Here are the speed characteristics of RU2 obtained in real work on the creation of a differential backup:



Copying speed is limited by the parameters of the reader, a USB 3.0-SATA bridge cannot provide greater speed reading the SSD disk.

At an input stream speed of 360MegaBytes / sec. RU2 algorithm loads the processor by only 5% at a reduced frequency of 1.4GHz. This ensures the compression of information, its hashing and encryption (password protection) dump.

Traditional hashing systems cannot provide such performance. For comparison, here’s how the hashing system built into Acronis works when creating a differential backup of the same disk:



The processor hashes the input data stream at a speed of 340 MegaBytes / sec., While running at a frequency of 3.8GigHz, and is loaded at 28%.

If we convert the obtained results into the limiting parameters for a dual-core processor operating at a frequency of 3.8GHz, then the Acronis hashing system can provide a throughput of 1.4Gbytes / sec.
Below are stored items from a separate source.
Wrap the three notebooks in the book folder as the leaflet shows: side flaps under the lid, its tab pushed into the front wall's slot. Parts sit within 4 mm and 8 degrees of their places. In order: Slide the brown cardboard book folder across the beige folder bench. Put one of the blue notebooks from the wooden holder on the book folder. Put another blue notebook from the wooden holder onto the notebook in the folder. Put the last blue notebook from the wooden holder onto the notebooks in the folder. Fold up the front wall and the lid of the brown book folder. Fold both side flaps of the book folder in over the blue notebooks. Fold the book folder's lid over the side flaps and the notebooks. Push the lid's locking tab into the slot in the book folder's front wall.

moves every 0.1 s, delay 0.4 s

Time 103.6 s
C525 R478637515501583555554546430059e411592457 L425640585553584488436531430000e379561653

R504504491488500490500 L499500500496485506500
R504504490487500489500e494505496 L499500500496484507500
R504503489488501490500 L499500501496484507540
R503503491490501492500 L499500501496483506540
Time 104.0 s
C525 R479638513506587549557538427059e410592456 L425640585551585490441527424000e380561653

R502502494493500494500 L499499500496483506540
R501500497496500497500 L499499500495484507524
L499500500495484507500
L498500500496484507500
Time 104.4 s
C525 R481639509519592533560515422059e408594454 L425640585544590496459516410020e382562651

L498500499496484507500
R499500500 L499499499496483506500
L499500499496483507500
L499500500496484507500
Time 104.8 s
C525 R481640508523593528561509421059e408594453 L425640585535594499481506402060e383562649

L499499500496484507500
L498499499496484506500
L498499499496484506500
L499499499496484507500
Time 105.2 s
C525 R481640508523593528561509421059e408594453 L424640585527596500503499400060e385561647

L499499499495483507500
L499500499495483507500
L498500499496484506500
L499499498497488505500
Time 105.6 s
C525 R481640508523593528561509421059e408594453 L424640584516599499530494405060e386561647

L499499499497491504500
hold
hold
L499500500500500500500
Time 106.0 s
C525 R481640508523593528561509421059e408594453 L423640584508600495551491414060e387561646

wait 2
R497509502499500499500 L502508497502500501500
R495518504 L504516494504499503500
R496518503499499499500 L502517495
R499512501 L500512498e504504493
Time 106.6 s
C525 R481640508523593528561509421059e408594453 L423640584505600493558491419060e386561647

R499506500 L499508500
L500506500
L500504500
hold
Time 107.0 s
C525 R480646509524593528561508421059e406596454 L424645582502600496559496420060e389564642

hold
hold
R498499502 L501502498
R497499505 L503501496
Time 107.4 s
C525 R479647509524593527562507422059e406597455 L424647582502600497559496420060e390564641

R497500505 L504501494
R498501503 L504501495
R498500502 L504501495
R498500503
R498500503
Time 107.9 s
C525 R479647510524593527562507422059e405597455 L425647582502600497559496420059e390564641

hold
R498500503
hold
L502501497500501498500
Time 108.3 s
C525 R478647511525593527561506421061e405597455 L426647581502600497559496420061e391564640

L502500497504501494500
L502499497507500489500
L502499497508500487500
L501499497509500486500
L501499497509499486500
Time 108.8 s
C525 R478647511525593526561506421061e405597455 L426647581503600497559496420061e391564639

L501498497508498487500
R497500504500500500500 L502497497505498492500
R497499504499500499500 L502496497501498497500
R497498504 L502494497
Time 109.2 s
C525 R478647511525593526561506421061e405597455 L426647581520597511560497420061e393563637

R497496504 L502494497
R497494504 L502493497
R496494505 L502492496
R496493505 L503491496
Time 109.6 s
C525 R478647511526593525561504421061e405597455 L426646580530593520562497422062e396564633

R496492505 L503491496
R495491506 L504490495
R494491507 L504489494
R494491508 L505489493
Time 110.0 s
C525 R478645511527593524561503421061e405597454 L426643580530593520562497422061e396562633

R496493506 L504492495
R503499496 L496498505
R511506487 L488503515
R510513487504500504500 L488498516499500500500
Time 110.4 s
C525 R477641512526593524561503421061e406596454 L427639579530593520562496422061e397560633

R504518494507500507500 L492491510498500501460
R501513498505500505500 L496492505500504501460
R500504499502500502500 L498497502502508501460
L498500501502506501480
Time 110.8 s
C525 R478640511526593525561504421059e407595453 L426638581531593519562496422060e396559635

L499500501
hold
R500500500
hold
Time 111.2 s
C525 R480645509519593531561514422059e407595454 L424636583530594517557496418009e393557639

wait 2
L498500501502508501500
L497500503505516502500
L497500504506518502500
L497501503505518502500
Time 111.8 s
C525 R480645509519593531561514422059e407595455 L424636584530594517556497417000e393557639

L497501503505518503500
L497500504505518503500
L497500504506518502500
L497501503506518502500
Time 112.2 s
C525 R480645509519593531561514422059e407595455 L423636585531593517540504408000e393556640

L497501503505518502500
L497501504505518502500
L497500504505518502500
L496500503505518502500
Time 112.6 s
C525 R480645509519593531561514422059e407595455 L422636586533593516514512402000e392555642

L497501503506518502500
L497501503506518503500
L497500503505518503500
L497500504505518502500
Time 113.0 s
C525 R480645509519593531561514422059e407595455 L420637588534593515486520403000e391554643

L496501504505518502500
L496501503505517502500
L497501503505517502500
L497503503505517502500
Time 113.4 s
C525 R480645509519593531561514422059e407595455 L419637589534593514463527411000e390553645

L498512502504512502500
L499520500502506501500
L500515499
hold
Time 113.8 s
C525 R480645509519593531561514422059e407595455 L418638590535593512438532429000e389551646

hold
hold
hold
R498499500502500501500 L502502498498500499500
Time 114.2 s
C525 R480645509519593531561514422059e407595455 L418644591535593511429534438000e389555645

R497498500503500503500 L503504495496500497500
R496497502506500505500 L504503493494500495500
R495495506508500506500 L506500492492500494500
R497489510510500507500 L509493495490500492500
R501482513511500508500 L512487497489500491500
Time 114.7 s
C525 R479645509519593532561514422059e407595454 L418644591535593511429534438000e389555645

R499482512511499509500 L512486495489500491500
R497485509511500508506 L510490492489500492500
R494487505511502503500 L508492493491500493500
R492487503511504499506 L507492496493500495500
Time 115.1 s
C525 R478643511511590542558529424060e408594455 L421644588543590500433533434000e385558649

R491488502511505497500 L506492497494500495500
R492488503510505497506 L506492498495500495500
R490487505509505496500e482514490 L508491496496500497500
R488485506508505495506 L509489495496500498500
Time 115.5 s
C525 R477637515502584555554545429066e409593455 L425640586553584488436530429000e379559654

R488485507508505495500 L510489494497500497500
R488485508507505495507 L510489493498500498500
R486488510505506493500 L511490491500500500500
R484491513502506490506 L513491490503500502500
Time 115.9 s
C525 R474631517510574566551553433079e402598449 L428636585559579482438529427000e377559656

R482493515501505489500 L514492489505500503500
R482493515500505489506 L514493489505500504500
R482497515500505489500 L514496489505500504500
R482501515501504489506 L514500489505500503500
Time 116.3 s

Much more loaded with tasks (hashing + compression + "password protection") the "Russian Roulette" algorithm provides a speed of 21Gbytes / sec.

In other words, RU2 hashing works an order of magnitude faster than standard hashing implemented in Acronis.

In addition, Russian Roulette provides the pseudo-random number generation rate of 12 GBytes per second. This is the fastest generator of pseudo-random sequences known to meet the requirements of the official NIST tests.

Generation of random numbers, hashing, password protection, while this is enough for Russian Roulette.

"... But what about cryptography ?, - and cryptography later ...".